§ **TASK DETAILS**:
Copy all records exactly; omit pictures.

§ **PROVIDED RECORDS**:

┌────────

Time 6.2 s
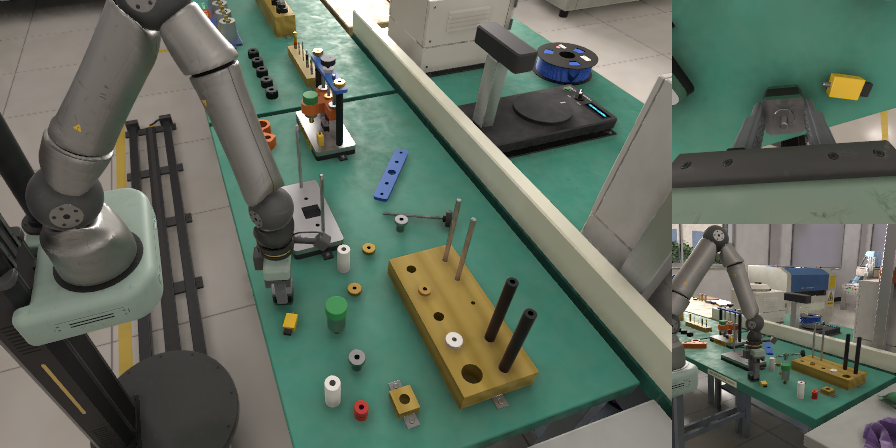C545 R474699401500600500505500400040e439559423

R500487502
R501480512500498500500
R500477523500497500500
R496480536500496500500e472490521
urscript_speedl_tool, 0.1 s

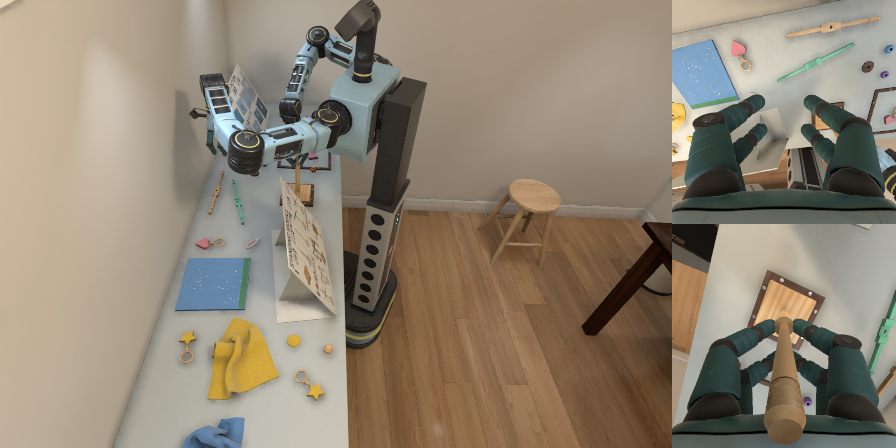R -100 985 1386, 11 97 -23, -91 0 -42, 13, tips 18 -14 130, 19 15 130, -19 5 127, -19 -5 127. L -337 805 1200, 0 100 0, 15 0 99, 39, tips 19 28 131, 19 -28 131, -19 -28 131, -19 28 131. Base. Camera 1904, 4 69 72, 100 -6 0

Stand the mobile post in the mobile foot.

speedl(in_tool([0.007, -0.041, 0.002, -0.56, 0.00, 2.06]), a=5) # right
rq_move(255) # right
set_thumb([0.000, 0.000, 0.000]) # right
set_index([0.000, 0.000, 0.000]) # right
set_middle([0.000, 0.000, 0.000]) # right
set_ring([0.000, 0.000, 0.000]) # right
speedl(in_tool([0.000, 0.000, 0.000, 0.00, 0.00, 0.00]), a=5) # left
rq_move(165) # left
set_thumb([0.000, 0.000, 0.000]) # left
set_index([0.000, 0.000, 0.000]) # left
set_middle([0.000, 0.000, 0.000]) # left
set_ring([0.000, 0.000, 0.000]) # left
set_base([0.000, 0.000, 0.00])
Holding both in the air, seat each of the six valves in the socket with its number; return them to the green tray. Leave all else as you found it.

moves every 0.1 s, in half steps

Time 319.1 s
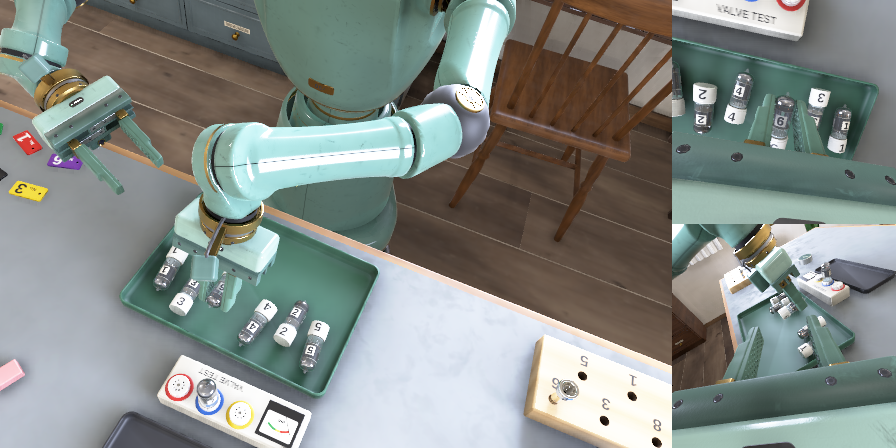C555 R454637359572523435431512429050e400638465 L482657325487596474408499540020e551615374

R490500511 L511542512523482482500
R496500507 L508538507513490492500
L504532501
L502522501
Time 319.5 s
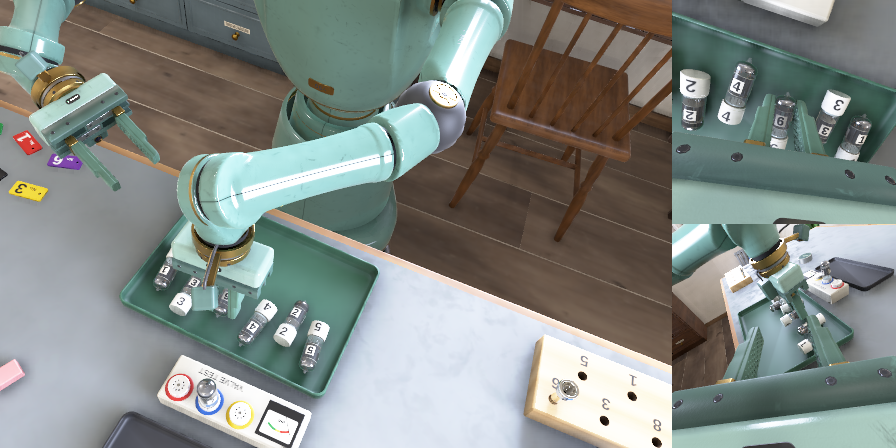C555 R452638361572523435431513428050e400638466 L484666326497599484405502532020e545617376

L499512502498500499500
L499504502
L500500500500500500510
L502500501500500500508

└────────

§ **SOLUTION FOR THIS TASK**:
Time 6.2 s
C545 R474699401500600500505500400040e439559423

R500487502
R501480512500498500500
R500477523500497500500
R496480536500496500500e472490521
urscript_speedl_tool, 0.1 s

R -100 985 1386, 11 97 -23, -91 0 -42, 13, tips 18 -14 130, 19 15 130, -19 5 127, -19 -5 127. L -337 805 1200, 0 100 0, 15 0 99, 39, tips 19 28 131, 19 -28 131, -19 -28 131, -19 28 131. Base. Camera 1904, 4 69 72, 100 -6 0

Stand the mobile post in the mobile foot.

speedl(in_tool([0.007, -0.041, 0.002, -0.56, 0.00, 2.06]), a=5) # right
rq_move(255) # right
set_thumb([0.000, 0.000, 0.000]) # right
set_index([0.000, 0.000, 0.000]) # right
set_middle([0.000, 0.000, 0.000]) # right
set_ring([0.000, 0.000, 0.000]) # right
speedl(in_tool([0.000, 0.000, 0.000, 0.00, 0.00, 0.00]), a=5) # left
rq_move(165) # left
set_thumb([0.000, 0.000, 0.000]) # left
set_index([0.000, 0.000, 0.000]) # left
set_middle([0.000, 0.000, 0.000]) # left
set_ring([0.000, 0.000, 0.000]) # left
set_base([0.000, 0.000, 0.00])
Holding both in the air, seat each of the six valves in the socket with its number; return them to the green tray. Leave all else as you found it.

moves every 0.1 s, in half steps

Time 319.1 s
C555 R454637359572523435431512429050e400638465 L482657325487596474408499540020e551615374

R490500511 L511542512523482482500
R496500507 L508538507513490492500
L504532501
L502522501
Time 319.5 s
C555 R452638361572523435431513428050e400638466 L484666326497599484405502532020e545617376

L499512502498500499500
L499504502
L500500500500500500510
L502500501500500500508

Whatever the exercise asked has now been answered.